Development, living standard and well-being: a conceptual approach

4.4 Aproximación al debate historiográfico

Approach to the historiographic debate

Entre 1750 y 1900, en el contexto de formación de los Estados-nación y al tiempo que el capitalismo fue mostrando su impacto diferencial entre distintas regiones, países y clases, comenzó a desarrollarse la preocupación por las condiciones de vida de la población en general y de las clases populares en particular. Desde Malthus a Marx pasando por Adam Smith, Engels y Toynbee, tanto la Sociología como la Economía Política se ocuparon del tema de manera más o menos directa, sentando las bases sobre las que la Historia Económica desarrollará una fecunda línea de investigación desde mediados del siglo XX. Los años del desarrollo, o del segundo Gran Ascenso, asistieron a un auge importante del discurso igualitarista. Esto, unido al creciente interés por lo social y cotidiano que el legado de Marc Bloch había dejado en Historia, influyó en la preocupación por la vertiente humana del desarrollo también en perspectiva histórica. De hecho, la cuestión se convirtió en uno de los temas historiográficos estrella durante la segunda mitad del siglo pasado.

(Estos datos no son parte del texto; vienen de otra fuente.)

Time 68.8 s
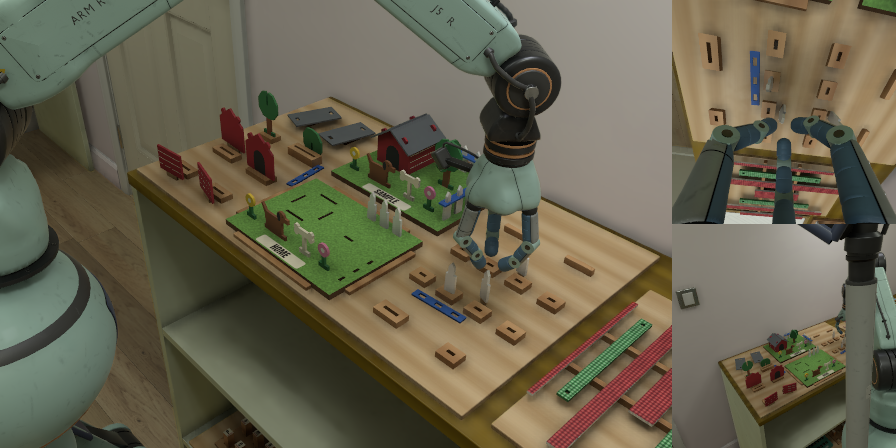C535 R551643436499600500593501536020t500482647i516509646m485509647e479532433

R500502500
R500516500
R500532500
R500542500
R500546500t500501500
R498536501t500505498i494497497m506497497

El caso británico, como cuna de la industrialización, centró las mayores polémicas. Como para otras manifestaciones intelectuales, el debate asistió a la polarización ideológica inevitable en el contexto de la Guerra Fría. Optimistas de corte liberal y pesimistas de corte marxista, ocuparon las páginas de las publicaciones especializadas más importantes. Lo que se discutía básicamente era si la industrialización (los procesos de crecimiento y modernización económica de raíz capitalista en un sentido más amplio) había contribuido al bienestar general

de la sociedad o por el contrario habría supuesto un deterioro de las condiciones de vida para determinadas clases.

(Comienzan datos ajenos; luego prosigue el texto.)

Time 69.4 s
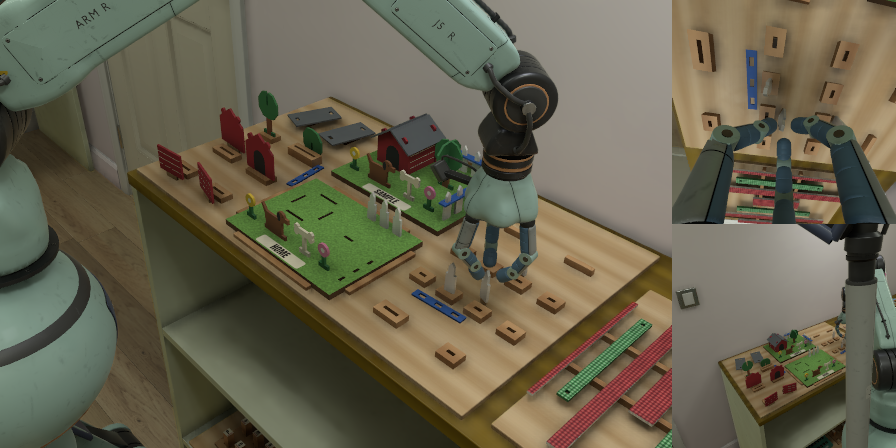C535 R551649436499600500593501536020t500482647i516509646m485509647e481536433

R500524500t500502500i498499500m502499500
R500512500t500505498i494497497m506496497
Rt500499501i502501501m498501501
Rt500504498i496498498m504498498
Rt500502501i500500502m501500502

El tema fue adoptado con auténtica pasión por la historiografía contemporánea, especialmente el periodo clásico de Revolución Industrial (1750-1850.) El marco general y los indicadores sobre los que se basaron los primeros debates, fueron los clásicos de la Historia Económica de mediados del siglo XX (series de precios y salarios.) Figuras como Ahston, Hobsbawm y Hartwell mantuvieron turnos de réplica y contrarréplica en publicaciones como Economic History Review y Journal of Econocmic History (Ashton, 1949; Hobsbawm, 1957;

Hartwell, 1960; Taylor, 1960.) A la altura de 1965, Deane ya publicó un trabajo abordando el estado de la cuestión.

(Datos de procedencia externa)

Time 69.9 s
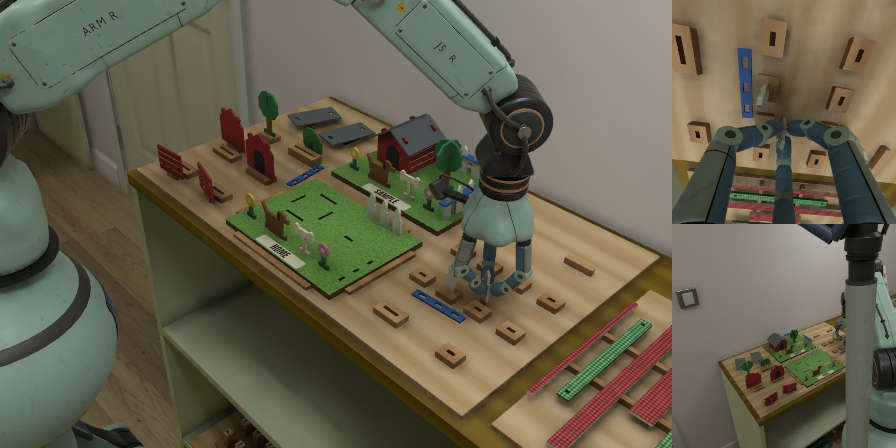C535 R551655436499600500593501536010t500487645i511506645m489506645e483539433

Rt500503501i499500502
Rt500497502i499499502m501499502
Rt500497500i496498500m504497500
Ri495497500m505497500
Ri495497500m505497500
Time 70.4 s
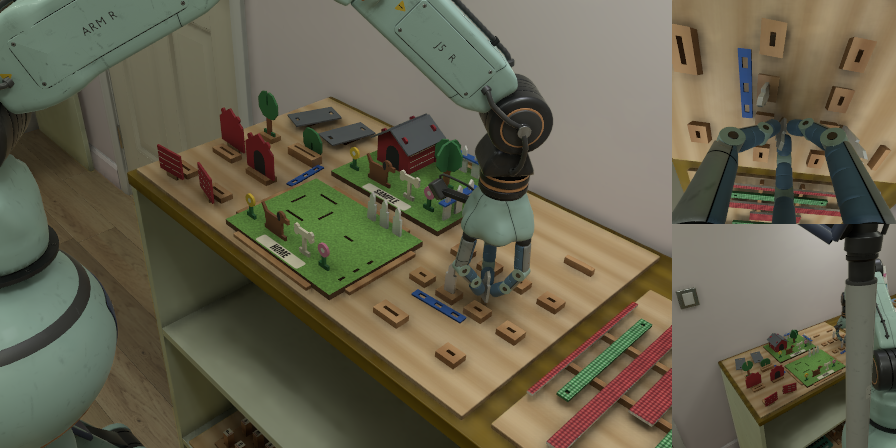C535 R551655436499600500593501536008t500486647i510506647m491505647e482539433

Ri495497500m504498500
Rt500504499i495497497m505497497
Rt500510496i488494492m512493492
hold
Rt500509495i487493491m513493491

Desde aquellos estudios el debate fue ganando progresivamente en matices de modo que comenzó a interesar no sólo el sentido de la evolución del nivel de vida sino también la intensidad de las tendencias y los beneficios o perjuicios que otro modelo de desarrollo hubiera conllevado para la clase obrera (Tunzelmann, 1985.) También el periodo de análisis se fue ampliando más allá de la primera Revolución Industrial, prestándose atención a otras coyunturas de crecimiento o crisis del sistema capitalista como los años de la Gran Depresión. Concretamente, la crisis de los años 70 del siglo XX (y la inestimable contribución del gobierno Thatcher) favorecieron que una nueva generación de historiadores anglosajones tomara el relevo de los clásicos. Sus enfoques teóricos sobre el nivel de vida así como sus metodologías de medición recogían de algún modo la reformulación de planteamientos que se había estado operando en el ámbito de la Sociología. De ese modo, la Historia fue dirigiendo sus trabajos hacia nuevas áreas de preocupación desarrollando a la vez métodos basados en una mayor variedad de indicadores (sociales, demográficos, biomédicos, etc.)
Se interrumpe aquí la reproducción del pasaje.